To run Nixiesearch in a standalone mode, use the standalone
CLI subcommand:
docker run -i -t nixiesearch/nixiesearch:latest -v <dir>:/data standalone --config /data/conf.yaml
You will see in the logs that Indexer HTTP service is listening on a port 8080:
14:11:50.616 INFO ai.nixiesearch.index.Searcher$ - opening index movies
14:11:50.759 INFO a.n.main.subcommands.StandaloneMode$ - ███╗ ██╗██╗██╗ ██╗██╗███████╗███████╗███████╗ █████╗ ██████╗ ██████╗██╗ ██╗
14:11:50.759 INFO a.n.main.subcommands.StandaloneMode$ - ████╗ ██║██║╚██╗██╔╝██║██╔════╝██╔════╝██╔════╝██╔══██╗██╔══██╗██╔════╝██║ ██║
14:11:50.759 INFO a.n.main.subcommands.StandaloneMode$ - ██╔██╗ ██║██║ ╚███╔╝ ██║█████╗ ███████╗█████╗ ███████║██████╔╝██║ ███████║
14:11:50.759 INFO a.n.main.subcommands.StandaloneMode$ - ██║╚██╗██║██║ ██╔██╗ ██║██╔══╝ ╚════██║██╔══╝ ██╔══██║██╔══██╗██║ ██╔══██║
14:11:50.759 INFO a.n.main.subcommands.StandaloneMode$ - ██║ ╚████║██║██╔╝ ██╗██║███████╗███████║███████╗██║ ██║██║ ██║╚██████╗██║ ██║
14:11:50.759 INFO a.n.main.subcommands.StandaloneMode$ - ╚═╝ ╚═══╝╚═╝╚═╝ ╚═╝╚═╝╚══════╝╚══════╝╚══════╝╚═╝ ╚═╝╚═╝ ╚═╝ ╚═════╝╚═╝ ╚═╝
14:11:50.759 INFO a.n.main.subcommands.StandaloneMode$ -
14:11:50.787 INFO o.h.ember.server.EmberServerBuilder - Ember-Server service bound to address: [::]:8080
After that you can HTTP POST the documents file to the _index
indexing endpoint:
$ curl -XPOST -d @movies.jsonl http://localhost:8080/movies/_index
{"result":"created","took":8113}
You will also see the indexing progress in the logs:
14:12:11.026 INFO ai.nixiesearch.api.IndexRoute - PUT /movies/_index
May 24, 2024 2:12:11 PM org.apache.lucene.internal.vectorization.VectorizationProvider lookup
WARNING: Java vector incubator module is not readable. For optimal vector performance, pass '--add-modules jdk.incubator.vector' to enable Vector API.

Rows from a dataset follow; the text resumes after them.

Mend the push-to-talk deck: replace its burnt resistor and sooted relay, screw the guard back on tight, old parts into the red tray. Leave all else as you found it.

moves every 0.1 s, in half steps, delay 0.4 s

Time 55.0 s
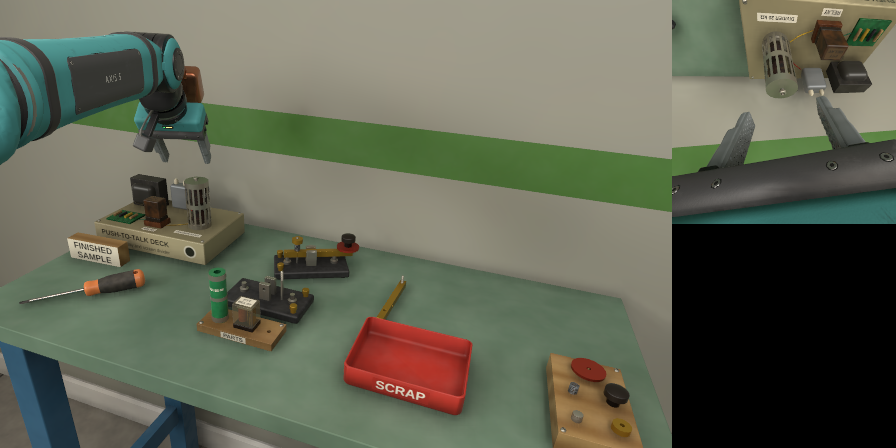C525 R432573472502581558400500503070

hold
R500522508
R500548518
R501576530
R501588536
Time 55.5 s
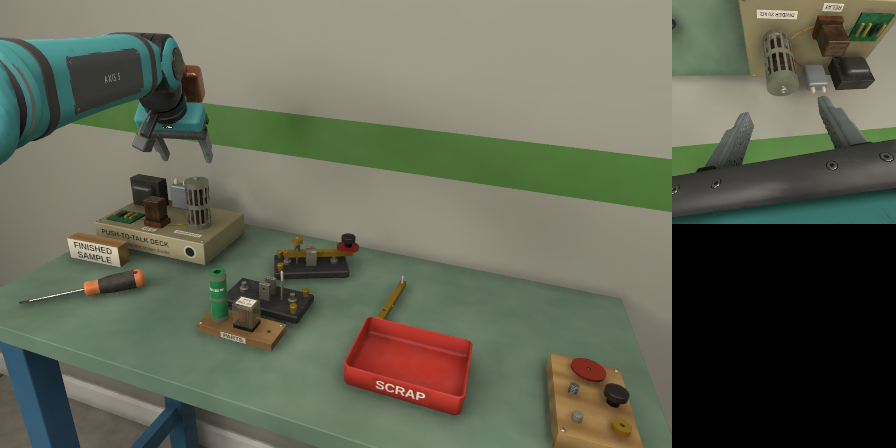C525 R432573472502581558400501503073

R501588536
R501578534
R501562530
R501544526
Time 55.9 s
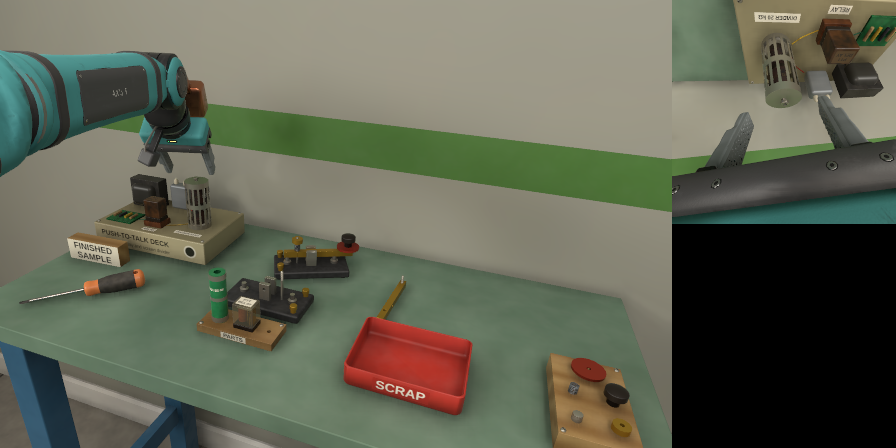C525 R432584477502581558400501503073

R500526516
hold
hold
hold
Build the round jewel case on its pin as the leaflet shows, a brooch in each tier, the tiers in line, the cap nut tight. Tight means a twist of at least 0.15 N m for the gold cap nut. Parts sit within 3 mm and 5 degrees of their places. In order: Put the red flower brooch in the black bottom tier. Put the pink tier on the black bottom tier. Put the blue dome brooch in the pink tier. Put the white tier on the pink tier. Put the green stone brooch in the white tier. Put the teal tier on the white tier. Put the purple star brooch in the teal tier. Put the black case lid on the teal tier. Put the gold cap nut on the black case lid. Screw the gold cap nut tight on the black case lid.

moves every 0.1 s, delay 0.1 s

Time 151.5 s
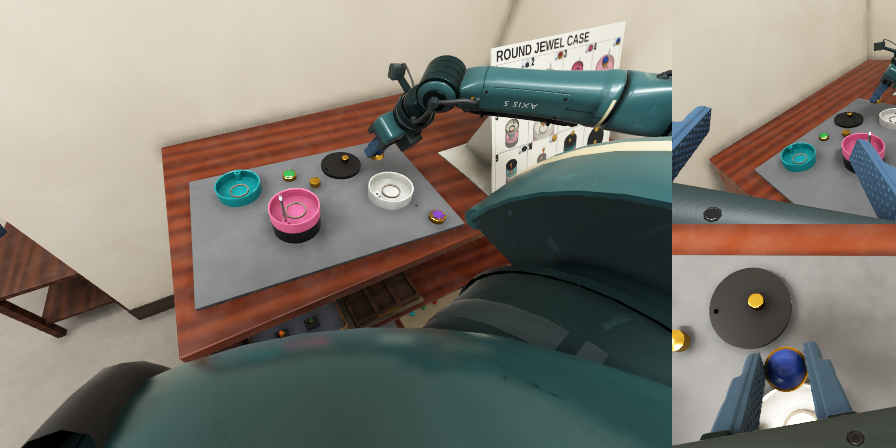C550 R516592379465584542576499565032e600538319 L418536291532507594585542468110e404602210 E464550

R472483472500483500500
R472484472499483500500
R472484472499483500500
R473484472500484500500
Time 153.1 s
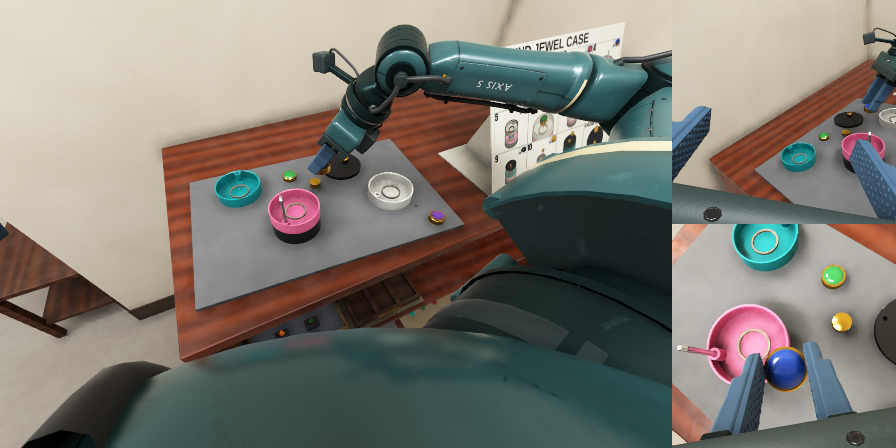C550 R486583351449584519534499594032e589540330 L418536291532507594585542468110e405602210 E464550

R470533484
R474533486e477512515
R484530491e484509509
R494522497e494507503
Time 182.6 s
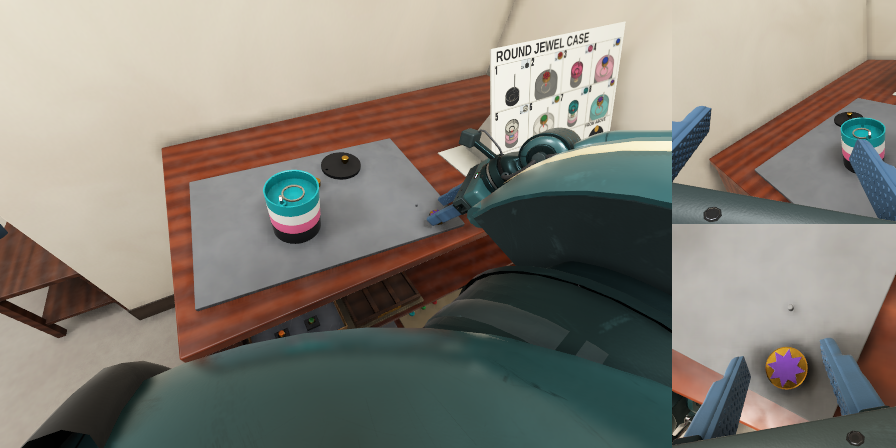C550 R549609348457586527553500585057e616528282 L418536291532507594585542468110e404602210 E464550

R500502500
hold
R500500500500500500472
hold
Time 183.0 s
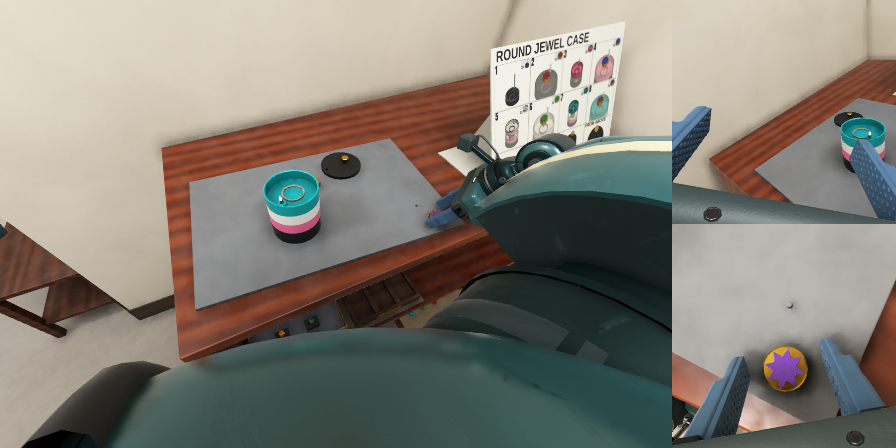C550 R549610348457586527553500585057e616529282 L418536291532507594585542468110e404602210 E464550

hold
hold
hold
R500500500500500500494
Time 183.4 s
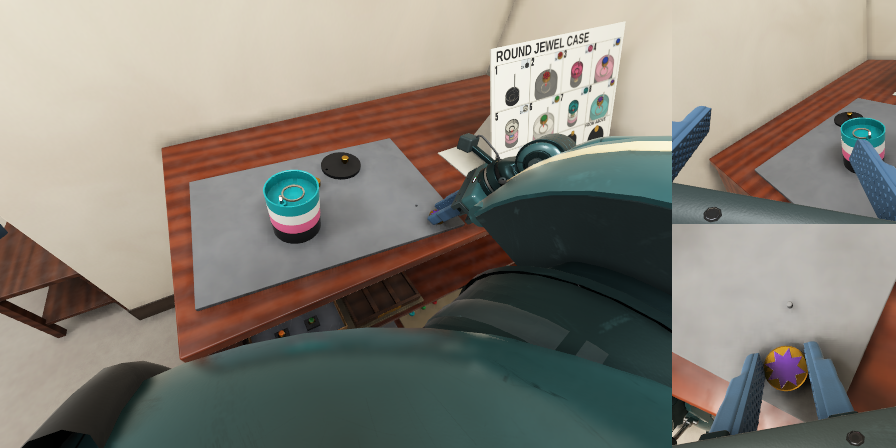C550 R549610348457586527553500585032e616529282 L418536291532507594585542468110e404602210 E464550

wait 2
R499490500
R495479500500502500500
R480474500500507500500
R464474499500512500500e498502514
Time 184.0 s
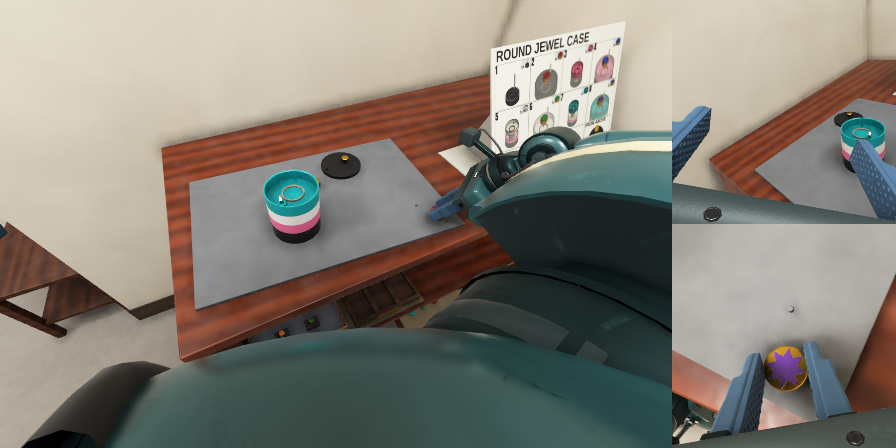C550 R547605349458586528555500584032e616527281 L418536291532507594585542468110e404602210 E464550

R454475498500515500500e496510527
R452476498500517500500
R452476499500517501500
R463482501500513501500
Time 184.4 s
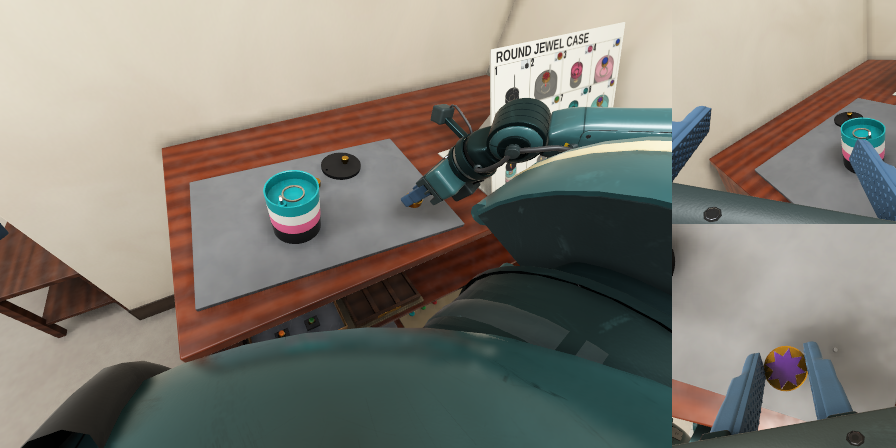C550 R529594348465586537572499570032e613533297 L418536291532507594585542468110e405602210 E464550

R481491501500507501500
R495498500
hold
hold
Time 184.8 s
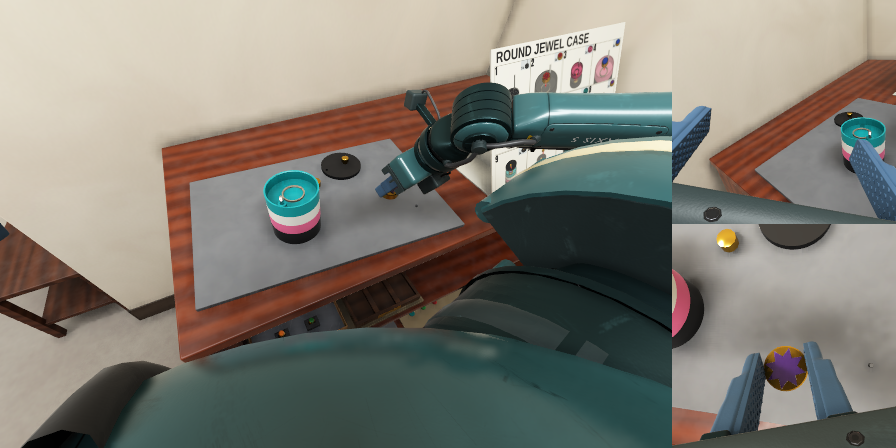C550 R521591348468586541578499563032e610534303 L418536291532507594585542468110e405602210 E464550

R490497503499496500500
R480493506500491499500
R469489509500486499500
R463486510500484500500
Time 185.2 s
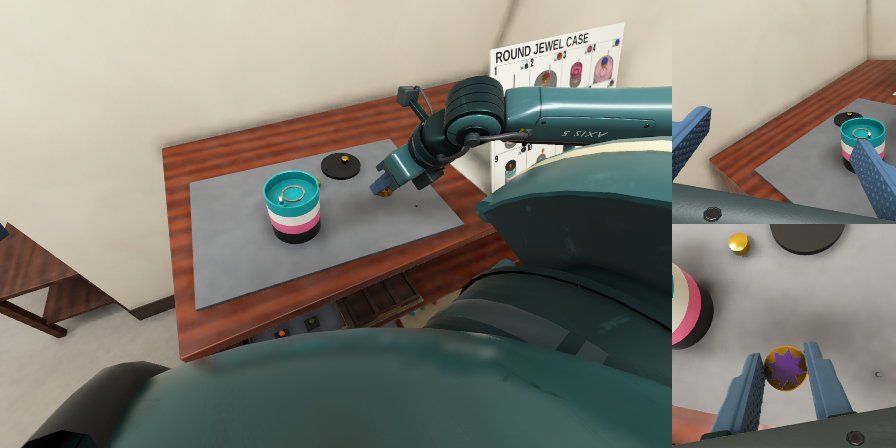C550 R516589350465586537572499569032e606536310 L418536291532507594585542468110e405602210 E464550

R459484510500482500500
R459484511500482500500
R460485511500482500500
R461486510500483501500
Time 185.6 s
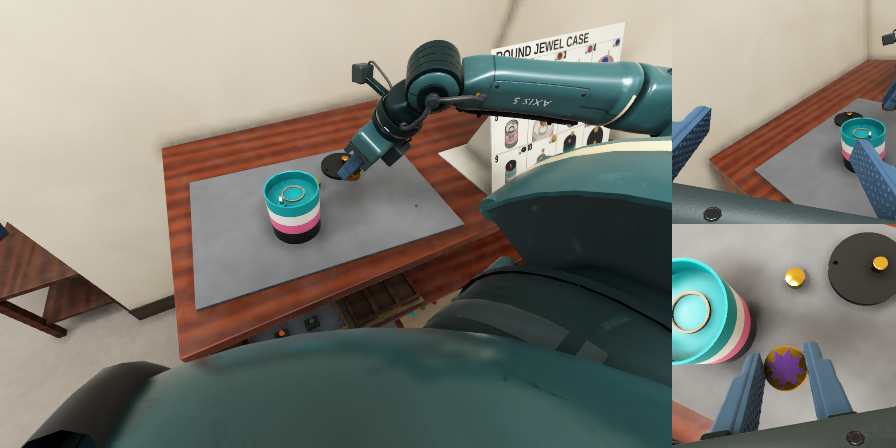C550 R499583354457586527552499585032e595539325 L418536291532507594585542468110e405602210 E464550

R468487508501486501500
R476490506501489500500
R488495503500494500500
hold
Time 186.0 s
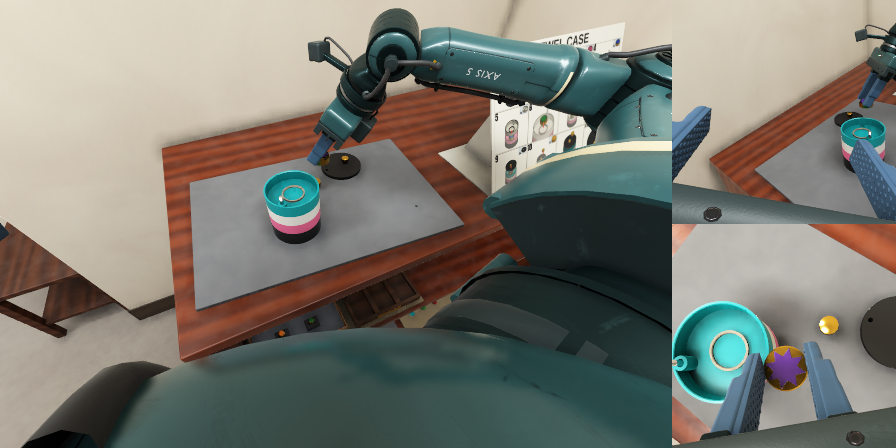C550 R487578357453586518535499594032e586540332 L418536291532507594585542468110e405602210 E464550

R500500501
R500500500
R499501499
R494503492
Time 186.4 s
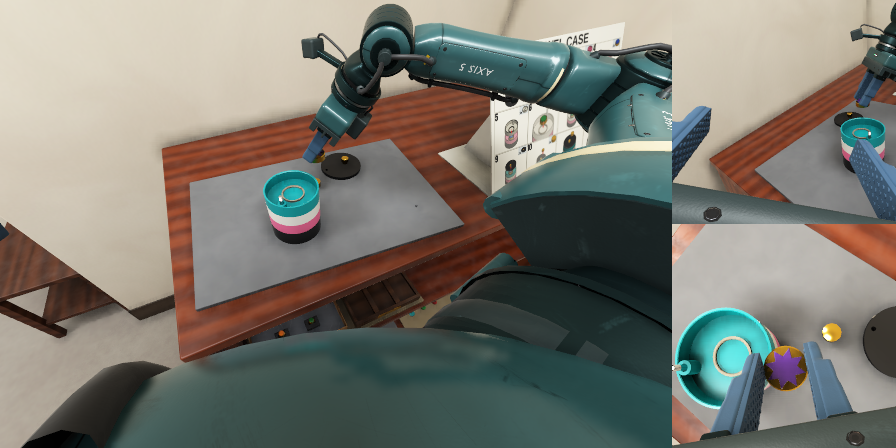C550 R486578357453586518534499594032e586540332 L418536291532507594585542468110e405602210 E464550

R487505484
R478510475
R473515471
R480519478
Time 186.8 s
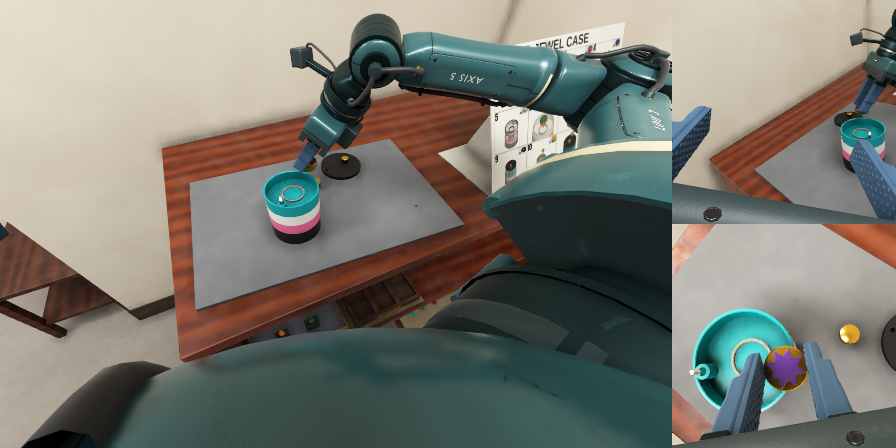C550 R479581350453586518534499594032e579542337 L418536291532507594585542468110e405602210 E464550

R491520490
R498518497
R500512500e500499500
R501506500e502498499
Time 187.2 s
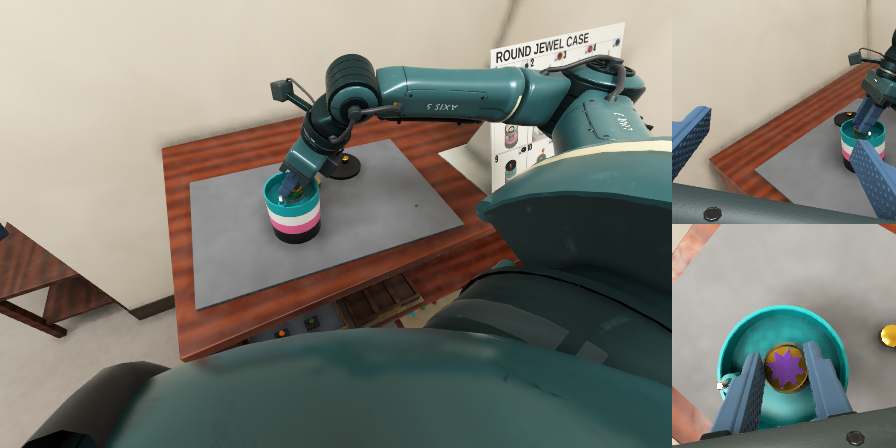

14:12:12.175 INFO ai.nixiesearch.core.PrintProgress$ - processed 320 indexed docs, perf=279rps
14:12:13.366 INFO ai.nixiesearch.core.PrintProgress$ - processed 704 indexed docs, perf=322rps
14:12:14.549 INFO ai.nixiesearch.core.PrintProgress$ - processed 1088 indexed docs, perf=325rps
14:12:15.762 INFO ai.nixiesearch.core.PrintProgress$ - processed 1472 indexed docs, perf=317rps
14:12:16.896 INFO ai.nixiesearch.core.PrintProgress$ - processed 1792 indexed docs, perf=282rps
14:12:18.105 INFO ai.nixiesearch.core.PrintProgress$ - processed 2176 indexed docs, perf=318rps
14:12:19.140 INFO ai.nixiesearch.api.IndexRoute - completed indexing, took 8113ms
14:12:19.143 INFO ai.nixiesearch.api.API$ - HTTP/1.1 POST /movies/_index
14:12:19.143 INFO ai.nixiesearch.api.API$ - HTTP/1.1 200 OK
Finally, flush the index to disk, using the _flush
endpoint:
$ curl -XPOST http://localhost:8080/movies/_flush
Nixiesearch will synchonously flush the index, and acknowledge the request with an empty (200 OK) response.